Turkish economist (born 1976)

Kemal Özgür Demirtaş (born August 12, 1975, Ankara) is a Turkish Finance Professor.

==Biography==
Demirtas graduated from the Department of Electrical and Electronics Engineering at Boğaziçi University in 1998. He received his Ph.D. degree in finance from Boston College in 2003.

===Academic career===
He began his career at Baruch College, City University of New York (CUNY), as a tenure track Assistant Professor in 2003. He was tenured and promoted to Associate Professor at Baruch (CUNY) in 2007. He joined Sabancı University in 2012. Demirtas was appointed as the Founding Chairman of Center of Excellence in Finance (CEF) in 2014.

===Publications===
He published papers in Management Science, Journal of Financial Economics Journal of Monetary Economics, Journal of Financial and Quantitative Analysis, The Review of Financial Studies, and Journal of Business & Economic Statistics. His book on private equity funds was published by Academic Press. He co-authored a short book entitled Investing in hedge funds: a guide to measuring risk and return characteristics.

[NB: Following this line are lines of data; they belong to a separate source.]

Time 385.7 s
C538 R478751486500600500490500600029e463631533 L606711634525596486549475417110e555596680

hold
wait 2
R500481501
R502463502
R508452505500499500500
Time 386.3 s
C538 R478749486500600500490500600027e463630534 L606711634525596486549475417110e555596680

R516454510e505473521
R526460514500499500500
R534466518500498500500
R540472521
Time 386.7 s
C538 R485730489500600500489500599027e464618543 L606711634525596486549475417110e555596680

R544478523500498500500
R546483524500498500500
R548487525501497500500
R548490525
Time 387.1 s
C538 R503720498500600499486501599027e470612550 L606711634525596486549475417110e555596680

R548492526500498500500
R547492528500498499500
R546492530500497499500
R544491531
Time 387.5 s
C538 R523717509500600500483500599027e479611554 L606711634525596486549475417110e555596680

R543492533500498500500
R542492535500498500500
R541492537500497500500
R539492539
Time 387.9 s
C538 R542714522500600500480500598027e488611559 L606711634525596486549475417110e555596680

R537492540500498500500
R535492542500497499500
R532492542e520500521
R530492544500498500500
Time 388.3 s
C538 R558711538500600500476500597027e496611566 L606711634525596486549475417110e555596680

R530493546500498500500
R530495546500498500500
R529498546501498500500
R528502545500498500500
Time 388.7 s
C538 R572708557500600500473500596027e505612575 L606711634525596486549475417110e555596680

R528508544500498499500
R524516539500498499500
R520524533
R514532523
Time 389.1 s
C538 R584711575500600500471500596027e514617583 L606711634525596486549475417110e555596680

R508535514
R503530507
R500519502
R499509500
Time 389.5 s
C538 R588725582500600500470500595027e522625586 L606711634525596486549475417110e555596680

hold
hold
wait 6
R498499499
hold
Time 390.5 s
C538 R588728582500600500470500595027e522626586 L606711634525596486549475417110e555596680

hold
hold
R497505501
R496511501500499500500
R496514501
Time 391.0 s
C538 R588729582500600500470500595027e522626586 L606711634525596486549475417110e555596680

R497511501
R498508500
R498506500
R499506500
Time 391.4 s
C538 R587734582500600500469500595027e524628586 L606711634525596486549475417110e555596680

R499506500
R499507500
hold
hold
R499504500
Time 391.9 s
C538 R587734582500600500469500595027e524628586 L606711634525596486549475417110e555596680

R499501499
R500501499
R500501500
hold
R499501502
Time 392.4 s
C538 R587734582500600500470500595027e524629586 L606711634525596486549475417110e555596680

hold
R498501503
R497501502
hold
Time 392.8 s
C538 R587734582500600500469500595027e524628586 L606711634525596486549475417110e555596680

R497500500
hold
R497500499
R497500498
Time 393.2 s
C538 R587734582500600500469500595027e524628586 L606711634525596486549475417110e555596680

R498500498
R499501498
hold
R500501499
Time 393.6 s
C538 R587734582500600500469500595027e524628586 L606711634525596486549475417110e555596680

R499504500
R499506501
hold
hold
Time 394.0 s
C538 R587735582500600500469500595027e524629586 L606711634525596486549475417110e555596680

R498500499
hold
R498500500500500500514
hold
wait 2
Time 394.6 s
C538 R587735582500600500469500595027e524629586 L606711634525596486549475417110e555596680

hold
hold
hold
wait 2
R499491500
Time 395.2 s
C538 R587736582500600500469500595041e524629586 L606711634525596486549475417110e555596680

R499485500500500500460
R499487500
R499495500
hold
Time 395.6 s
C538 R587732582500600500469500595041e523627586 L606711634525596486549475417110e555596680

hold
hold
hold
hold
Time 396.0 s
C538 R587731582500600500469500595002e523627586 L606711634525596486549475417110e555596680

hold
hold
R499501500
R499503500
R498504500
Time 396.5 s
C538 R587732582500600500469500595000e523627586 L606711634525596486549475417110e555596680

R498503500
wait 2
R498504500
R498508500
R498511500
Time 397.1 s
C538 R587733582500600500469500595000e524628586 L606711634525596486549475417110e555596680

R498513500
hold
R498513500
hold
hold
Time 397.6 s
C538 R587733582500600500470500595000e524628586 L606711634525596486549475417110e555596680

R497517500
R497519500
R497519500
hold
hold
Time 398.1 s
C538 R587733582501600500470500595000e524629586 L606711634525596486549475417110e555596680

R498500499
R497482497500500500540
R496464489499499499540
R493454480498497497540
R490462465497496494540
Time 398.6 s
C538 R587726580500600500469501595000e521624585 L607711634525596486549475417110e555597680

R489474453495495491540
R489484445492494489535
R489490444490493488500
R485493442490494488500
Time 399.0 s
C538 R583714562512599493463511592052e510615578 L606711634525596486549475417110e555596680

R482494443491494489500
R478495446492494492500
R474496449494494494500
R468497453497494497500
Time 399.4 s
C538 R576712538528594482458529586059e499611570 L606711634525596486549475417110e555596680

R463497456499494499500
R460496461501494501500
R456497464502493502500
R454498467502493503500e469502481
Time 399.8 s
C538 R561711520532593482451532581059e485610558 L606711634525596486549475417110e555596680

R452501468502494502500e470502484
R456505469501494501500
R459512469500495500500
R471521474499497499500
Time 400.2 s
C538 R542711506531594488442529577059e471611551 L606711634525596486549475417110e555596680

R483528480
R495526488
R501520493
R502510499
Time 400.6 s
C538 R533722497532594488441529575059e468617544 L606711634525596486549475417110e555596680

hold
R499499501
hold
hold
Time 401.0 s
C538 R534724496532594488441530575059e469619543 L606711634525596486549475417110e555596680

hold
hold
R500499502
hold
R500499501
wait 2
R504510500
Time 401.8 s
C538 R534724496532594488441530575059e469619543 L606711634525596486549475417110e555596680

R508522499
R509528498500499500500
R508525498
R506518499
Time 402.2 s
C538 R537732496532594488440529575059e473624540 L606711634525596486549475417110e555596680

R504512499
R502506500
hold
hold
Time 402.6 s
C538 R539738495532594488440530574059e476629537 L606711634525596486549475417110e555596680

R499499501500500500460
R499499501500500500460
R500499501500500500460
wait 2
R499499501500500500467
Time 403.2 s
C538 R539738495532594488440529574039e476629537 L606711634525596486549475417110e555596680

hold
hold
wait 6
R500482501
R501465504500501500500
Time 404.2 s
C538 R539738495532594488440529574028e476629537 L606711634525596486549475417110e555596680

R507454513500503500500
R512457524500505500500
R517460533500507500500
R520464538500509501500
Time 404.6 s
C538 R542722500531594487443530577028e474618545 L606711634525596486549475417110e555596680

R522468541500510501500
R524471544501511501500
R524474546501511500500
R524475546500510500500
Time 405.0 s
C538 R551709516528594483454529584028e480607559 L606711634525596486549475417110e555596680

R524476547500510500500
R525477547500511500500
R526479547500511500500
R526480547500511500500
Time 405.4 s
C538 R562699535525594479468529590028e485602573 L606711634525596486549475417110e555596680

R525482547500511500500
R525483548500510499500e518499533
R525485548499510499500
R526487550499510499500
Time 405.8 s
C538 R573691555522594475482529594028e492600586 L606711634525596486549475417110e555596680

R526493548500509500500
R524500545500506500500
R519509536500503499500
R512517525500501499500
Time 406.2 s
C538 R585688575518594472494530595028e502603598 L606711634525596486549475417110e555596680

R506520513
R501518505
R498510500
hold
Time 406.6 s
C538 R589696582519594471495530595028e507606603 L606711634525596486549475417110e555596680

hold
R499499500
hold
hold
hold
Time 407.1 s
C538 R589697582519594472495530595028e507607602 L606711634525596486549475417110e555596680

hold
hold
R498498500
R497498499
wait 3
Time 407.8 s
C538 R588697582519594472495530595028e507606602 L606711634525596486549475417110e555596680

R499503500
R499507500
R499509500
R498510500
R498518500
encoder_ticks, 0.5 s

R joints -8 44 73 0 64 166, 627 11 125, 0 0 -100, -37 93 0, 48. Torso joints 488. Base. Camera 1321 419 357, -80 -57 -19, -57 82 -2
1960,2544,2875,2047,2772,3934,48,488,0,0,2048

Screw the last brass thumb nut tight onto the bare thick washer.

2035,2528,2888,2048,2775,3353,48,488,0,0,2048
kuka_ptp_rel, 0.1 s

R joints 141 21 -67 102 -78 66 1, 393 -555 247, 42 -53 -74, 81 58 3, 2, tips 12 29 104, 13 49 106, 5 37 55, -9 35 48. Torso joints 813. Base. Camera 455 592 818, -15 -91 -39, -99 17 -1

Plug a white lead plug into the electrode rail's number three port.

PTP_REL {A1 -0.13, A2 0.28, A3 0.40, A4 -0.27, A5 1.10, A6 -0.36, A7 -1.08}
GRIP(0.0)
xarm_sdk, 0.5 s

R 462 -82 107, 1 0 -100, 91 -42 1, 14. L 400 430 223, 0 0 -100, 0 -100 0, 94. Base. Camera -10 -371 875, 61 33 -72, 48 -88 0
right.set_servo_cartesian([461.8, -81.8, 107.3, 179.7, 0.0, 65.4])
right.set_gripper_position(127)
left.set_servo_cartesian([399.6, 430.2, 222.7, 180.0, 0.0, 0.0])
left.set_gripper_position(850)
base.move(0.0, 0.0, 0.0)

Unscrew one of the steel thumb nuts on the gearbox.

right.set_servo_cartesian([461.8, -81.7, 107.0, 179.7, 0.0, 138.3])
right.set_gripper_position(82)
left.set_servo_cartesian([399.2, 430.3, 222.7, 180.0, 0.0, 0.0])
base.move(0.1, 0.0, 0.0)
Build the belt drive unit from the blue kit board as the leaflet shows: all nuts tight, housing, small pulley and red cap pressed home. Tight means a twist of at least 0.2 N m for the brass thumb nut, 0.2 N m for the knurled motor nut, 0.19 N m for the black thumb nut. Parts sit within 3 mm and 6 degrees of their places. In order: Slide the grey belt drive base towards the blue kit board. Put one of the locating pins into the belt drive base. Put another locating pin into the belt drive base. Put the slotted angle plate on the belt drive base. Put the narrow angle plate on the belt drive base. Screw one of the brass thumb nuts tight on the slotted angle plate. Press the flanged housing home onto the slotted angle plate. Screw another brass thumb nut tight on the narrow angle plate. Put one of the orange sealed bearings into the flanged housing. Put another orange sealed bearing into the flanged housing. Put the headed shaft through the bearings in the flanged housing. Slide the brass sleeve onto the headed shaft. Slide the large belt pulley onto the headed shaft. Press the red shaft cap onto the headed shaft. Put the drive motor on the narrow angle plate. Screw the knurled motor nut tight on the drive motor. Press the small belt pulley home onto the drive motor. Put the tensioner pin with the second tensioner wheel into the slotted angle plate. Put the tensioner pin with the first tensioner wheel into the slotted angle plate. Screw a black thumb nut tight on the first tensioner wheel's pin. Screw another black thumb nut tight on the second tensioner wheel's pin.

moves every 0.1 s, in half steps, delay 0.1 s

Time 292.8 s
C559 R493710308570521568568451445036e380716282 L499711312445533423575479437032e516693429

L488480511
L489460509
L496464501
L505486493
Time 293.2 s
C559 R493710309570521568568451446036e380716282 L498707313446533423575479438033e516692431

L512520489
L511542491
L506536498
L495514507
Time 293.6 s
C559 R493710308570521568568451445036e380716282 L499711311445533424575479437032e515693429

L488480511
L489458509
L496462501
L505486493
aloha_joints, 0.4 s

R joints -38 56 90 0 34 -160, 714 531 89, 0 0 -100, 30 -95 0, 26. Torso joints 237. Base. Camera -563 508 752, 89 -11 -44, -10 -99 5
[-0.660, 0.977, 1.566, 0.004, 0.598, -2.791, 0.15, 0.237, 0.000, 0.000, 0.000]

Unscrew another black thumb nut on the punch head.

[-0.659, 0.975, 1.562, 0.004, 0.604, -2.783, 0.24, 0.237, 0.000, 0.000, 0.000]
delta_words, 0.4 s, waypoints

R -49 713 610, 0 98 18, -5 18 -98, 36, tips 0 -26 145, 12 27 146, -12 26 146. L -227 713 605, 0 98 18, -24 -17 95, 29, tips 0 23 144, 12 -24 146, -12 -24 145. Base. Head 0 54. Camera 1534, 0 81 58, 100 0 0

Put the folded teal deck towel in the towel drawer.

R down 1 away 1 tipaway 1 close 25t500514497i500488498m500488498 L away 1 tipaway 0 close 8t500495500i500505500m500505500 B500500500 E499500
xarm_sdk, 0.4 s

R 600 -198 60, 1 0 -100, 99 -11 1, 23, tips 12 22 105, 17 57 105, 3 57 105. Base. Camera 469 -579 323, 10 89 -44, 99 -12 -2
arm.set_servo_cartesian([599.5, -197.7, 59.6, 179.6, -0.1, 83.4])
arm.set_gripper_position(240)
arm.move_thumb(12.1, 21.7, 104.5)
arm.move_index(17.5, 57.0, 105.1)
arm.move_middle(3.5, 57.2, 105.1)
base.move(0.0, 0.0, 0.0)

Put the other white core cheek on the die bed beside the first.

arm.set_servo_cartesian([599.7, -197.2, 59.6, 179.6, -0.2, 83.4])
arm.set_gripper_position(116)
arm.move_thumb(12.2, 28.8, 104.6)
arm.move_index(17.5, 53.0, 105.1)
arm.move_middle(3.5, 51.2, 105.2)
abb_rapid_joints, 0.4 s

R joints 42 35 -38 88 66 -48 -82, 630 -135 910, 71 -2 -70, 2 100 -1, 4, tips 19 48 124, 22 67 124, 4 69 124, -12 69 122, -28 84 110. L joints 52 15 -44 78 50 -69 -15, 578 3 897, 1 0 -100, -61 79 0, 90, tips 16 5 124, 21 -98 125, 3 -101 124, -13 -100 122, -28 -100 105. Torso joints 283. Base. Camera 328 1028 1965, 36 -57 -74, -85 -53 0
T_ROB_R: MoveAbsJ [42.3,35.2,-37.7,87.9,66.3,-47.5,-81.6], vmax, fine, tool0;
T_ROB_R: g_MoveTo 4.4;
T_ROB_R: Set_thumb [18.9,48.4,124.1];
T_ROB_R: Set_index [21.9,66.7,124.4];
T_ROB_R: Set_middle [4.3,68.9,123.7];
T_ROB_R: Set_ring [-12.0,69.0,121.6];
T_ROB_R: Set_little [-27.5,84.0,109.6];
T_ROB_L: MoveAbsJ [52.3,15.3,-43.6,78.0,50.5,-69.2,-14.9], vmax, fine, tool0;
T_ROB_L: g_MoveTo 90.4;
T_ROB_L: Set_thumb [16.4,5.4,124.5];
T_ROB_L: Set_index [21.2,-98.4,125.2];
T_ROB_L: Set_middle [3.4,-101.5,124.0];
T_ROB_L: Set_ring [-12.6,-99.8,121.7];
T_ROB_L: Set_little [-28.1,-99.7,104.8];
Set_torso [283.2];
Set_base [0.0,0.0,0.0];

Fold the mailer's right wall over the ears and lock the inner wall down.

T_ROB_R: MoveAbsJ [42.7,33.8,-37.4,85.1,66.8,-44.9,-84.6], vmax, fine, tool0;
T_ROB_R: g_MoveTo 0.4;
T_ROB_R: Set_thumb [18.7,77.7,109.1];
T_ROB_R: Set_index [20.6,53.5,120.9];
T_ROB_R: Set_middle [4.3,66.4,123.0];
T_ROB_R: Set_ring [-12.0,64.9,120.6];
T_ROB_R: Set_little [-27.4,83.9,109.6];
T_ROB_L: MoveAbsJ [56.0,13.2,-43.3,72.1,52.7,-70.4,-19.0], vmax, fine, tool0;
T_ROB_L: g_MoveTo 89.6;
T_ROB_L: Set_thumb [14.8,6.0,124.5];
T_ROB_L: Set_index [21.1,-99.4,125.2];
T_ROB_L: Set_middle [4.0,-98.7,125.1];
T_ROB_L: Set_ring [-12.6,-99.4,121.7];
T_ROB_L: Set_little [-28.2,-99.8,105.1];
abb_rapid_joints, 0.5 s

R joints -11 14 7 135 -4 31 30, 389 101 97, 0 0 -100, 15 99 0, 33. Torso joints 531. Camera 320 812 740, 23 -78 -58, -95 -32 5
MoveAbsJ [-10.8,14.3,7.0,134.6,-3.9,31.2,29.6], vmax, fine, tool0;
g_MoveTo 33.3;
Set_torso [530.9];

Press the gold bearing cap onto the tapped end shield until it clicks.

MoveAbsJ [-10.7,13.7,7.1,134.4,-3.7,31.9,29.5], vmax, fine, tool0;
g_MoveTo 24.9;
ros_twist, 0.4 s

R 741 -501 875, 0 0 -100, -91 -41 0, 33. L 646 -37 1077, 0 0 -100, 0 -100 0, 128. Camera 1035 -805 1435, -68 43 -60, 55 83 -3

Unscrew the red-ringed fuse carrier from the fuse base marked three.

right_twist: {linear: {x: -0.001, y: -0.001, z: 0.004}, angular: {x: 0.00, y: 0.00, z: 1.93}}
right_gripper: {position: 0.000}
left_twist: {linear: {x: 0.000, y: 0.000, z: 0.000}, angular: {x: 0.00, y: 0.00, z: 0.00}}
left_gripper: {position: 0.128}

===Professional Activity===
He consulted Natural Disaster Insurance Institution. He was appointed as the Founding Chairman of the Center of Excellence in Finance established at Sabanci University. He served as a board member in Akbank, Turkey for three terms until 2023. He is a founding board member at FODER, Turkey's first financial literacy association.

===Personal===
He is married to Neslihan Küçükoğlu Demirtaş and they have one child.